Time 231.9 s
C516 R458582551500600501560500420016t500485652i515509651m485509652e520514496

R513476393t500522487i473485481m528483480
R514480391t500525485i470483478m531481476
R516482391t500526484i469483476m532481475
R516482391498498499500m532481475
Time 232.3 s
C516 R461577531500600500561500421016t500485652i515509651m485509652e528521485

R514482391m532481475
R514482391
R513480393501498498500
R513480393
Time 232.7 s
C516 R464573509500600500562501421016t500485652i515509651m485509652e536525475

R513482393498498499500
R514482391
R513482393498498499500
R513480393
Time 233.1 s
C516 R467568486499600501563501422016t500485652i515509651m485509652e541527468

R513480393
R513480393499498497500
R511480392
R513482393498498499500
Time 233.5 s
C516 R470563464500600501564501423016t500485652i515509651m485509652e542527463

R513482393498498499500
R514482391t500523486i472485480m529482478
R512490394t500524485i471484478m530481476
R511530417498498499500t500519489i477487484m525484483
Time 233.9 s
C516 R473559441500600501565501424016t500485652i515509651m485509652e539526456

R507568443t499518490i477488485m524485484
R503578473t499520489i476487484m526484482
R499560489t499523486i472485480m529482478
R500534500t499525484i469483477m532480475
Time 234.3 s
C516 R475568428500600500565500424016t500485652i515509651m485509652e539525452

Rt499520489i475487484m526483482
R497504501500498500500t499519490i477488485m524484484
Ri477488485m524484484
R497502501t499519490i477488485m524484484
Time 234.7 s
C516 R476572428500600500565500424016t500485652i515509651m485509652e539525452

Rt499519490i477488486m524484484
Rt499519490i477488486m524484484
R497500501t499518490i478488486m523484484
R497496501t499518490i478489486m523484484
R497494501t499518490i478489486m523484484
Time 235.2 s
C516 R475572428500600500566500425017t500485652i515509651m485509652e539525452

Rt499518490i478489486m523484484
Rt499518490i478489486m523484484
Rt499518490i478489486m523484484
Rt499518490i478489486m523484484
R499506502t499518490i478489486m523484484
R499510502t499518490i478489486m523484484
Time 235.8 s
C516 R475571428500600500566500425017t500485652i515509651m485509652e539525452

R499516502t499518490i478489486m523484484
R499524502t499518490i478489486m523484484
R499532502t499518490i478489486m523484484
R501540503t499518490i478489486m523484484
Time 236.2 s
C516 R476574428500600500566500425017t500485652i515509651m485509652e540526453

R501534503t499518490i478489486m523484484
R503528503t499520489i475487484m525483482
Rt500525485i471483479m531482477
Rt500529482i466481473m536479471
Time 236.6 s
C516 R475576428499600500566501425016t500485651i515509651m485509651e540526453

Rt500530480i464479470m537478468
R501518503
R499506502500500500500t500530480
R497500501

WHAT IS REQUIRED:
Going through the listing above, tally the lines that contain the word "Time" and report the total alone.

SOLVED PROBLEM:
12